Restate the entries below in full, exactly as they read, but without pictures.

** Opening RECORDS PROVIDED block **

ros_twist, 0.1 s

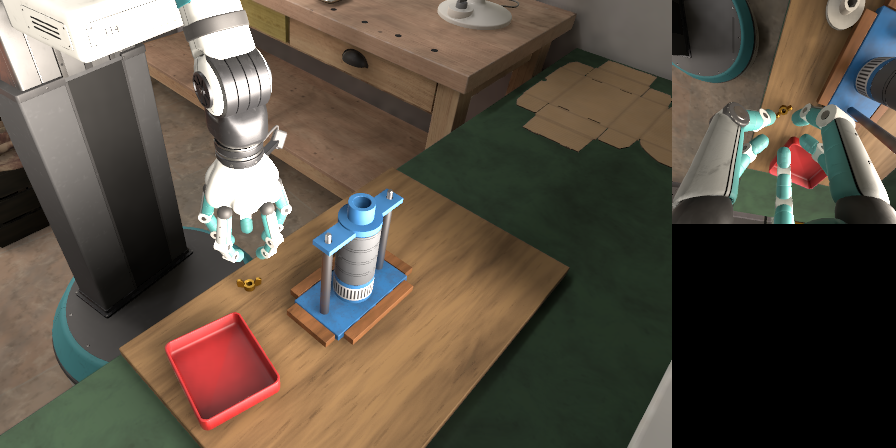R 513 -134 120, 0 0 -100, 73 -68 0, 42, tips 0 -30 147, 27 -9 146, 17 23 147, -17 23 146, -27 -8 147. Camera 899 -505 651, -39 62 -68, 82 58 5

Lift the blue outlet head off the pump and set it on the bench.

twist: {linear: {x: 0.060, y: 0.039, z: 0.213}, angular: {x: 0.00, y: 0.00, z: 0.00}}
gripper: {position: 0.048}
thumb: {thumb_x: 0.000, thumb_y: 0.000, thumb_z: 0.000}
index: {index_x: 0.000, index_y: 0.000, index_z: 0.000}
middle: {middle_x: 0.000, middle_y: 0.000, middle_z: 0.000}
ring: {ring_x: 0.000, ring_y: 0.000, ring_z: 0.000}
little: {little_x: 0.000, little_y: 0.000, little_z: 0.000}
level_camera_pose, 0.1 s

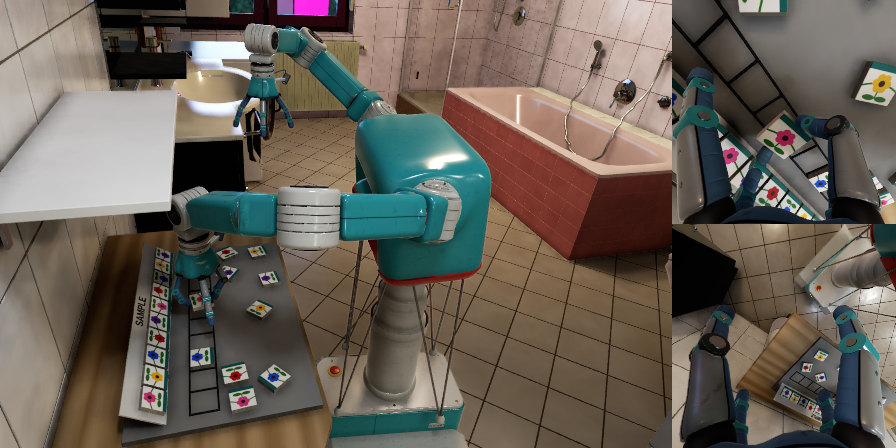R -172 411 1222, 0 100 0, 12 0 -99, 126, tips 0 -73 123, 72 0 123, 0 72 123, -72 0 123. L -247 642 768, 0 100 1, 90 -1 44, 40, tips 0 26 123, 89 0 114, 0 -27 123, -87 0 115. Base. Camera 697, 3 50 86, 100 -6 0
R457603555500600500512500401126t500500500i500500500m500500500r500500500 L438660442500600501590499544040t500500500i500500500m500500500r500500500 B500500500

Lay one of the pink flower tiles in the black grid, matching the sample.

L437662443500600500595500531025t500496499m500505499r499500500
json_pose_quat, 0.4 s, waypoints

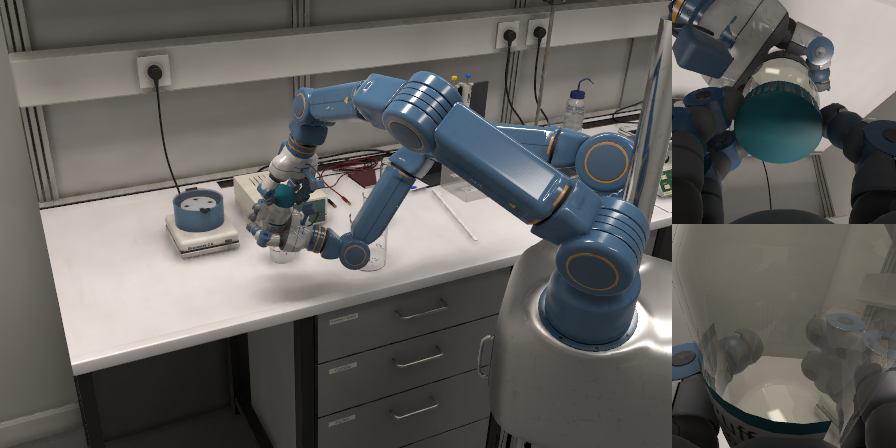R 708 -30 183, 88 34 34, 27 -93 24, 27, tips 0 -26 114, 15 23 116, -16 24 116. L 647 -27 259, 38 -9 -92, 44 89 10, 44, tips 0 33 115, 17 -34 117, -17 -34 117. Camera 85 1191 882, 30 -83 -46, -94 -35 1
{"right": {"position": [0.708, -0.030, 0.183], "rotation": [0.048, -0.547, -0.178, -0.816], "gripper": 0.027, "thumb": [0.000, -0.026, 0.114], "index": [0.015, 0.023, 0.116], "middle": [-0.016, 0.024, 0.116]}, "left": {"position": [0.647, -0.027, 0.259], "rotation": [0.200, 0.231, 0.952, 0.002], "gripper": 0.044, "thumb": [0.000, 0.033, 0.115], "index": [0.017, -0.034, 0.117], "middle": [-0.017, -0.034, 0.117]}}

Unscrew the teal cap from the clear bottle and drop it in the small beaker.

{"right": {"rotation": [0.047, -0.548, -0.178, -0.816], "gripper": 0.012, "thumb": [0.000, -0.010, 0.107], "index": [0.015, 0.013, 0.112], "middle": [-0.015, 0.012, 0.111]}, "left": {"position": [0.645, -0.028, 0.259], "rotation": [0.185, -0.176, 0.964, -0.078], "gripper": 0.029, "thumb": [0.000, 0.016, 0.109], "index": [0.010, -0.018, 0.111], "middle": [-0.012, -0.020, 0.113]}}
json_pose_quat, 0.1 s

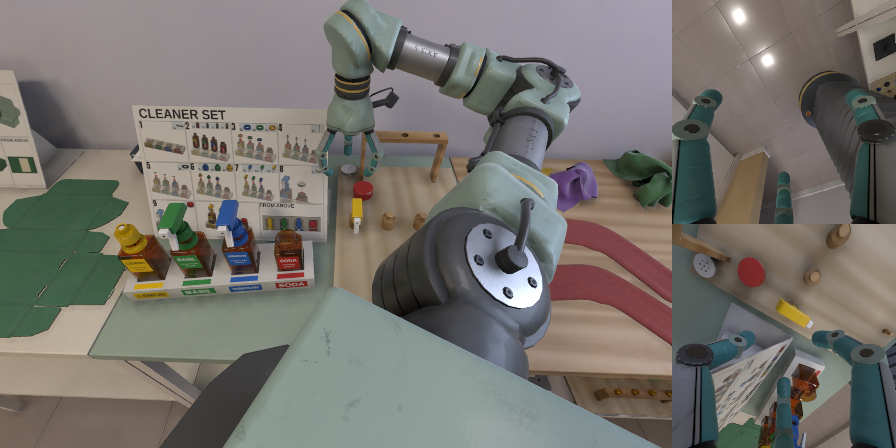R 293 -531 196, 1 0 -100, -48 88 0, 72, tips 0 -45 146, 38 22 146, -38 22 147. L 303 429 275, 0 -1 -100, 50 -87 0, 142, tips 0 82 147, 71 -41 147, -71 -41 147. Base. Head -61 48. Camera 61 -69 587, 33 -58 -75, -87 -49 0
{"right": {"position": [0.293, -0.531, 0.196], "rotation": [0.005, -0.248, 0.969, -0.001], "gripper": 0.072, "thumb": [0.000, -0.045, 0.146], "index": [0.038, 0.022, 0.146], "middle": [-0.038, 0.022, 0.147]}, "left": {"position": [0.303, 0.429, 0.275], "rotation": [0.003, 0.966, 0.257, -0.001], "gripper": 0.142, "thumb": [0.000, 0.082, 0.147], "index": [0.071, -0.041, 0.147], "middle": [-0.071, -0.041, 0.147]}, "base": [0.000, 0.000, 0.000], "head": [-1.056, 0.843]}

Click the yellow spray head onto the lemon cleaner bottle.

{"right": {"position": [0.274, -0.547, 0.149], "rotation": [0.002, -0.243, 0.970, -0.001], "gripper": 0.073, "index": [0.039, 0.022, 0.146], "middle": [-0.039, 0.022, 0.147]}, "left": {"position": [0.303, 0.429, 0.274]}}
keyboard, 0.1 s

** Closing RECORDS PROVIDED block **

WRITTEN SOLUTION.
ros_twist, 0.1 s

R 513 -134 120, 0 0 -100, 73 -68 0, 42, tips 0 -30 147, 27 -9 146, 17 23 147, -17 23 146, -27 -8 147. Camera 899 -505 651, -39 62 -68, 82 58 5

Lift the blue outlet head off the pump and set it on the bench.

twist: {linear: {x: 0.060, y: 0.039, z: 0.213}, angular: {x: 0.00, y: 0.00, z: 0.00}}
gripper: {position: 0.048}
thumb: {thumb_x: 0.000, thumb_y: 0.000, thumb_z: 0.000}
index: {index_x: 0.000, index_y: 0.000, index_z: 0.000}
middle: {middle_x: 0.000, middle_y: 0.000, middle_z: 0.000}
ring: {ring_x: 0.000, ring_y: 0.000, ring_z: 0.000}
little: {little_x: 0.000, little_y: 0.000, little_z: 0.000}
level_camera_pose, 0.1 s

R -172 411 1222, 0 100 0, 12 0 -99, 126, tips 0 -73 123, 72 0 123, 0 72 123, -72 0 123. L -247 642 768, 0 100 1, 90 -1 44, 40, tips 0 26 123, 89 0 114, 0 -27 123, -87 0 115. Base. Camera 697, 3 50 86, 100 -6 0
R457603555500600500512500401126t500500500i500500500m500500500r500500500 L438660442500600501590499544040t500500500i500500500m500500500r500500500 B500500500

Lay one of the pink flower tiles in the black grid, matching the sample.

L437662443500600500595500531025t500496499m500505499r499500500
json_pose_quat, 0.4 s, waypoints

R 708 -30 183, 88 34 34, 27 -93 24, 27, tips 0 -26 114, 15 23 116, -16 24 116. L 647 -27 259, 38 -9 -92, 44 89 10, 44, tips 0 33 115, 17 -34 117, -17 -34 117. Camera 85 1191 882, 30 -83 -46, -94 -35 1
{"right": {"position": [0.708, -0.030, 0.183], "rotation": [0.048, -0.547, -0.178, -0.816], "gripper": 0.027, "thumb": [0.000, -0.026, 0.114], "index": [0.015, 0.023, 0.116], "middle": [-0.016, 0.024, 0.116]}, "left": {"position": [0.647, -0.027, 0.259], "rotation": [0.200, 0.231, 0.952, 0.002], "gripper": 0.044, "thumb": [0.000, 0.033, 0.115], "index": [0.017, -0.034, 0.117], "middle": [-0.017, -0.034, 0.117]}}

Unscrew the teal cap from the clear bottle and drop it in the small beaker.

{"right": {"rotation": [0.047, -0.548, -0.178, -0.816], "gripper": 0.012, "thumb": [0.000, -0.010, 0.107], "index": [0.015, 0.013, 0.112], "middle": [-0.015, 0.012, 0.111]}, "left": {"position": [0.645, -0.028, 0.259], "rotation": [0.185, -0.176, 0.964, -0.078], "gripper": 0.029, "thumb": [0.000, 0.016, 0.109], "index": [0.010, -0.018, 0.111], "middle": [-0.012, -0.020, 0.113]}}
json_pose_quat, 0.1 s

R 293 -531 196, 1 0 -100, -48 88 0, 72, tips 0 -45 146, 38 22 146, -38 22 147. L 303 429 275, 0 -1 -100, 50 -87 0, 142, tips 0 82 147, 71 -41 147, -71 -41 147. Base. Head -61 48. Camera 61 -69 587, 33 -58 -75, -87 -49 0
{"right": {"position": [0.293, -0.531, 0.196], "rotation": [0.005, -0.248, 0.969, -0.001], "gripper": 0.072, "thumb": [0.000, -0.045, 0.146], "index": [0.038, 0.022, 0.146], "middle": [-0.038, 0.022, 0.147]}, "left": {"position": [0.303, 0.429, 0.275], "rotation": [0.003, 0.966, 0.257, -0.001], "gripper": 0.142, "thumb": [0.000, 0.082, 0.147], "index": [0.071, -0.041, 0.147], "middle": [-0.071, -0.041, 0.147]}, "base": [0.000, 0.000, 0.000], "head": [-1.056, 0.843]}

Click the yellow spray head onto the lemon cleaner bottle.

{"right": {"position": [0.274, -0.547, 0.149], "rotation": [0.002, -0.243, 0.970, -0.001], "gripper": 0.073, "index": [0.039, 0.022, 0.146], "middle": [-0.039, 0.022, 0.147]}, "left": {"position": [0.303, 0.429, 0.274]}}
keyboard, 0.1 s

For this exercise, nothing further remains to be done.